SERIE “SHAMELESS”, TAN DESVERGONZADA COMO INGENIOSA


     Serie emitida por la cadena Showtime desde 2011 que se mantiene con éxito en la actualidad y que nos narra la vida de la peculiar y disfuncional familia Gallagher, en la que el irresponsable Frank (William H. Macy) un desastre de padre soltero y alcohólico se esfuerza muy poco en educar a sus seis inteligentes, salvajes e independientes hijos. En realidad, la verdadera responsable de sacar adelante a la familia es la hija mayor, Fiona (Emmy Rossum), una joven llena de recursos que ha tenido que madurar antes de tiempo haciendo el papel de madre.

   
    Shameless es el sobresaliente remake norteamericano de la serie británica homónima de 2004 emitida por Channel 4, y que con 139 capítulos se emitió hasta el año 2013. Personalmente esta reinterpretación estadounidense me gusta más que la británica, es más irreverente y desprejuiciado, también el reparto me resulta más atractivo aunque, reconozcámoslo, es bastante fiel al original.
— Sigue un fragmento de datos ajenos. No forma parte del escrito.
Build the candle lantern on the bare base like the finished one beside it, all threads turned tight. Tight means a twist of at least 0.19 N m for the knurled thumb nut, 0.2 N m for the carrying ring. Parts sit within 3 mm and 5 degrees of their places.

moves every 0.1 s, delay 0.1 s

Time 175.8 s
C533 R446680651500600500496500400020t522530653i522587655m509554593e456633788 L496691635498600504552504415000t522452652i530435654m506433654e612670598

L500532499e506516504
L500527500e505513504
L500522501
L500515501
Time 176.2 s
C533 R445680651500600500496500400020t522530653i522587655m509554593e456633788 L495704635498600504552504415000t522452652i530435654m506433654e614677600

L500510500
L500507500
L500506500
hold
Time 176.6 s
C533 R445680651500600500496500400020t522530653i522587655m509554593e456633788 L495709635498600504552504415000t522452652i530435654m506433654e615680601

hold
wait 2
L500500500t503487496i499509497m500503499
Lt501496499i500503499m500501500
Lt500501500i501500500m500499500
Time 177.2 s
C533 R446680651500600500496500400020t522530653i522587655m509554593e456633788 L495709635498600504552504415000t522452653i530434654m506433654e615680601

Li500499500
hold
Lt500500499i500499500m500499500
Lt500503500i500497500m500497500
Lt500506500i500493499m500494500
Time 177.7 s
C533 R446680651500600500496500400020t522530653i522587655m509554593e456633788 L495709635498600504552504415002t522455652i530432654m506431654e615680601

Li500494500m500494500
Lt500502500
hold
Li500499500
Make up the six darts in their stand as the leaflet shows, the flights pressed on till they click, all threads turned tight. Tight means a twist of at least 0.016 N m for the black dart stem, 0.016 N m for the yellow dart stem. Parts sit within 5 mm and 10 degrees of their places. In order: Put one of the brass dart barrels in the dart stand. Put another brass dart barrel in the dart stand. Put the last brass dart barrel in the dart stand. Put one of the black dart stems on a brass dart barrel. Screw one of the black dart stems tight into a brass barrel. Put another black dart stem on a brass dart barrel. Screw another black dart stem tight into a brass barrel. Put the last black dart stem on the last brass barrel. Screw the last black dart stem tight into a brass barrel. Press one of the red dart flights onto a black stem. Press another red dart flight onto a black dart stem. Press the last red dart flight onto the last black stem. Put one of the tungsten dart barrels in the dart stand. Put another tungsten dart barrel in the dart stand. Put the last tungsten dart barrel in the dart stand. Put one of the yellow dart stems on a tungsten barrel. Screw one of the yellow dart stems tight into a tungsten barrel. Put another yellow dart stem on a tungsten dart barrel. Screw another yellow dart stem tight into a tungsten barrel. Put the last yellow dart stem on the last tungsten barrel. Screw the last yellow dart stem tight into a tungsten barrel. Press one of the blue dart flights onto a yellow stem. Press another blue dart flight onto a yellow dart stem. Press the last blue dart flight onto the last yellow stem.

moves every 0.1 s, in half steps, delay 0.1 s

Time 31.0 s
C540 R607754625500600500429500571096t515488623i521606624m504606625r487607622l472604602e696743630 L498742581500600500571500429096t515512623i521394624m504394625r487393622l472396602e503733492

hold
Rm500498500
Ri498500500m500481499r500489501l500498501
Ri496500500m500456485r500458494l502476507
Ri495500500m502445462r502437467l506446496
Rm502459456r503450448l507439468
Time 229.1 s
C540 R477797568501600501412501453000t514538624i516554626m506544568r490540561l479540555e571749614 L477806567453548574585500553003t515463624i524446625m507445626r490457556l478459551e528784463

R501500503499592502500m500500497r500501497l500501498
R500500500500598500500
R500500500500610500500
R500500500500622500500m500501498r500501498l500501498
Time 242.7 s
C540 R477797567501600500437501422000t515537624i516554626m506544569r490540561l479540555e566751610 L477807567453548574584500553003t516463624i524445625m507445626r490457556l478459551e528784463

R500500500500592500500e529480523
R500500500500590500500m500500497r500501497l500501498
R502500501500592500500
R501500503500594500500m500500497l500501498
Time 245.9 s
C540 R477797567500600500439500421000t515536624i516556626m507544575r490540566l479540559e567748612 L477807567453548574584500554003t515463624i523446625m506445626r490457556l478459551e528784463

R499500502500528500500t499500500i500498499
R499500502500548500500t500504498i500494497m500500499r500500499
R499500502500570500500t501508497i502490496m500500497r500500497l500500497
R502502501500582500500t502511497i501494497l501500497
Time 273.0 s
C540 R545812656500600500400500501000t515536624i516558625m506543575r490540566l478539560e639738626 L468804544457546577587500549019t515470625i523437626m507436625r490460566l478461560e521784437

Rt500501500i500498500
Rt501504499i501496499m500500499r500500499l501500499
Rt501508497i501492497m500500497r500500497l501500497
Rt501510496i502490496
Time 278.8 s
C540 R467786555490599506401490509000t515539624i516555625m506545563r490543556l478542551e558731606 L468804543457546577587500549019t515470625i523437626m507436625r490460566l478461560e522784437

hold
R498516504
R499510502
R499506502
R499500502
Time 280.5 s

Una delicia en todos los sentidos, tanto en cómo se las ingenia la disfuncional familia Gallagher (un clan abandonado de la mano de Dios) para sobrevivir a base de artimañas, humor y perspicacia en un barrio humilde de las afueras de Chicago como en las chispeantes relaciones de todos los miembros. Algo que no resulta fácil para la numerosa familia y mucho menos cuando el crápula del patriarca (el siempre magnífico William H. Macy) es un borracho que no da ni golpe.

    
     Lo mejor de Shameless es que sus responsables (con Paul Abbott a la cabeza como creador y director) no se cortan un pelo a la hora de transgredir las reglas de lo políticamente correcto, en mostrar de manera descarada lo que ninguna otra serie se ha atrevido antes: en el sexo (coitos, felaciones, tríos), la escatología (defecaciones, meadas, ventosidades), en adicciones (alcohol, drogas)  o cualquier actividad fisiológica o biológica que aun siendo normal entre los seres humanos, pocas veces han sido mostradas todas juntas en una misma serie.

        
    La familia, eso sí, se aleja del concepto estándar de familia corriente, pero que gracias al gran trabajo de todo el elenco cualquier situación se hace creíble. Shameless  es ante todo una serie digna, tan honrada como desvergonzada, con una línea de diálogos hilarante, cáustica y goza de una puesta en escena sucia, marginal, agresiva, como sus personajes, que luchan por sobrevivir en un mundo hostil, y aun así, con gran vitalismo, nos regalan su amor por la vida. Una serie brillante.